– Тяжелая форма красной лихорадки, – со вздохом произнес незнакомец, и земля словно поползла трещинами под ногами Майка.
– Скажите, что вы сможете ей помочь!
Но врач лишь развел руками.
– В моих силах облегчить страдания пациентки, но большее, увы, мне недоступно.
Слова… всего лишь слова… от которых сейчас рушился его мир. И Майку хотелось кричать от этого. Бет… но почему именно она? Почему судьба наказывает ее, а не самого Майка за все его ошибки?! В его жизни и так слишком много и чужих смертей, и собственной вины!
– Я оставлю несколько отваров. Если начнутся судороги, они помогут на некоторое время облегчить состояние девушки, – как сквозь толщу воды донеслось до него.
Майк, слишком погруженный в свои мысли, едва ли заметил, как ушел врач, и только когда одна из служанок потянулась к лекарству, он словно очнулся.
– Не нужно! Я все сделаю сам, – проговорил он, остро желая, чтобы все посторонние наконец ушли.
Возможно это последние часы, которые он еще может провести рядом с Бет, и Майк не хотел их ни с кем делить.
– Как хотите! – в голосе женщины послышалась обида, но ему сейчас не было никакого дела до ее оскорбленных чувств.

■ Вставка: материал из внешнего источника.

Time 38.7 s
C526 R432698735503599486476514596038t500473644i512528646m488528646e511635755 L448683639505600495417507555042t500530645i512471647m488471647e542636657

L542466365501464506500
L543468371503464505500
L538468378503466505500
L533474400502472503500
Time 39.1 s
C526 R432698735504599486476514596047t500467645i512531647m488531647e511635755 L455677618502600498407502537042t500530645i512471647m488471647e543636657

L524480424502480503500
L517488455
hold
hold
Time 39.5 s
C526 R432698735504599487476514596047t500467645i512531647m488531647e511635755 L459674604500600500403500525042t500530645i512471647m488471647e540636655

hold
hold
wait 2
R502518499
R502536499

Он услышал, как за его спиной хлопнула дверь, но даже не обернулся.
Бет… вот что по истине важно! Майк смотрел в ее лицо и будто видел его впервые. Слишком неподвижное, слишком спокойное, словно на него уже наложила отпечаток сама смерть. И даже полыхающие жаром щеки не спасали положения. Нет, они казались лишь одним из признаков приближающейся агонии. А он не мог ничего сделать, чтобы ее остановить, и это бессилие казалось страшнее всего.
Рука Майка потянулась к тазику с водой. Конечно компресс здесь мало поможет, но он просто не может бездействовать.

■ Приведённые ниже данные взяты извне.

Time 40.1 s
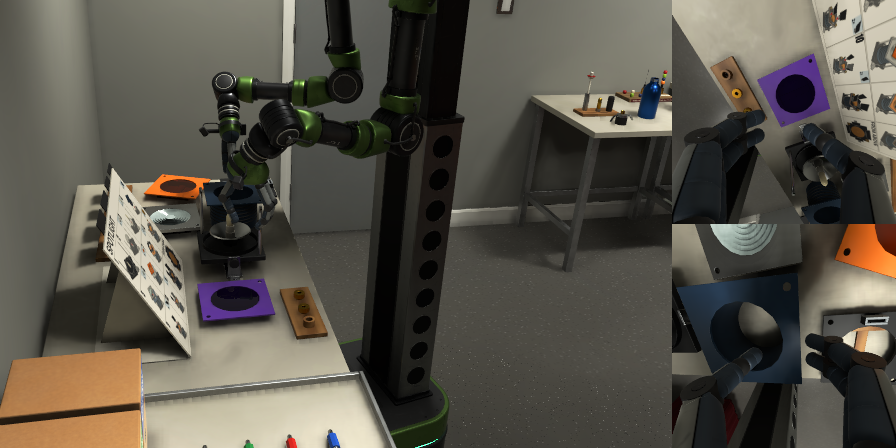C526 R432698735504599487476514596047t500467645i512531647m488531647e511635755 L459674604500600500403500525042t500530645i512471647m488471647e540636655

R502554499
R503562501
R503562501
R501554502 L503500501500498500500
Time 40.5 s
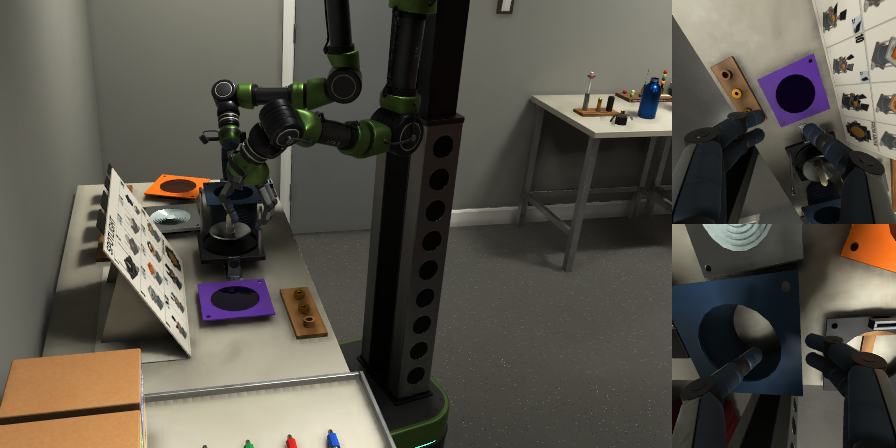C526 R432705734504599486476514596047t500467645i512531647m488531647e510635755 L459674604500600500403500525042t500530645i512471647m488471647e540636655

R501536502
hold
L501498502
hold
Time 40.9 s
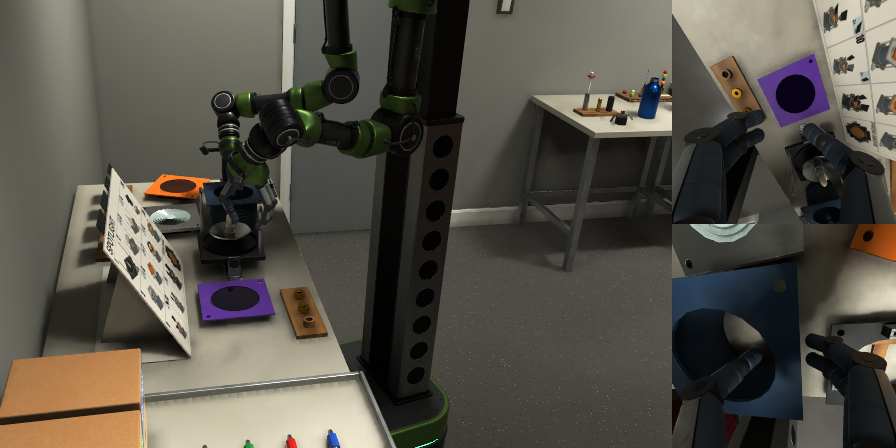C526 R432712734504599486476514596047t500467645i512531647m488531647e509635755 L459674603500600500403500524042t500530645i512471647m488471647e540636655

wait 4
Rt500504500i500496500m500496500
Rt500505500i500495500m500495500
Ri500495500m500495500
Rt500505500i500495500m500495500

Неожиданно за его спиной снова хлопнула дверь. Посетители… Ну и зачем ему сейчас их бесполезная жалость? И Майку захотелось, чтобы они куда-нибудь исчезли, а еще лучше растворились прямо в воздухе. Но за спиной послышались чужие шаги. Ладно, ну и кого на этот раз принесло? Сердобольную хозяйку? Везде сующую свой нос служанку? Или вновь вернулся местный врач, от которого все равно нет никакого толка? Все прочь!
Майк обернулся и вдруг понял, что не сможет выгнать этого человека в отличие от прочих, потому что он тоже имеет право попрощаться с Бет. Только вот выдержит ли это зрелище детское сердце, если взрослое разрывается на куски?
Однако Юл-чи повел себя не совсем так, как ожидал Майк.
– Чего сразу меня не позвал?! – неожиданно сердито рявкнул он.
– А что бы это изменило?
И Майк сам удивился насколько безжизненно прозвучал его голос.
– Тогда на свете стало бы на одного остолопа меньше! – раздраженно бросил мальчишка.
Да что он себе позволяет?! Сквозь боль все-таки прорвалось раздражение.
– Веди себя прилично хотя бы в такой момент! – сурово проговорил Майк.
– Ну, если ты действительно хочешь, чтобы Бет умерла, я, конечно же, вмешиваться не стану, – язвительно заметил найденыш.
– Я только хочу, чтобы она жила!
И это действительно было его самое главное желание.
– Тогда бросай это бесполезное занятие, – Юл-чи кивнул на тазик и тряпку в его руках. – Сейчас я принесу настоящее лекарство. Мой дядя всегда говорил, что ним можно поднять с того света даже лошадь, не то что какую-то девчонку.
Майк в сомнении покачал головой. Бет бы сейчас помогло не какое-то волшебное зелье от всех болезней, а лечебная капсула и консилиум настоящих врачей, но не местных лекарей с их допотопной медициной. Правда, где все это возьмешь на такой отсталой планете? Однако и препятствовать Юл-чи Майк тоже не стал, справедливо полагая, что еще сильнее ухудшить положение Бет уже невозможно. А через пятнадцать минут… готов был прибить этого глупого мальчишку.
После его «чудодейственного» средства Бет стало только хуже, и теперь вместо легкого озноба, какой обычно бывает при высокой температуре, у нее начались судороги. А Юл-чи, абсолютно не чувствуя за собой вины, еще и заявил, что это наоборот хорошо и организм так изгоняет из себя заразу. Ну что за непроходимая тупость? Даже Майк, далекий от медицины, понимал: приближается тот самый критический момент, после которого Бет шагнет за грань. И он, глядя на ее исказившееся от боли лицо и резко выгибающееся в конвульсиях тело, уже даже не мог сказать плохо это или хорошо.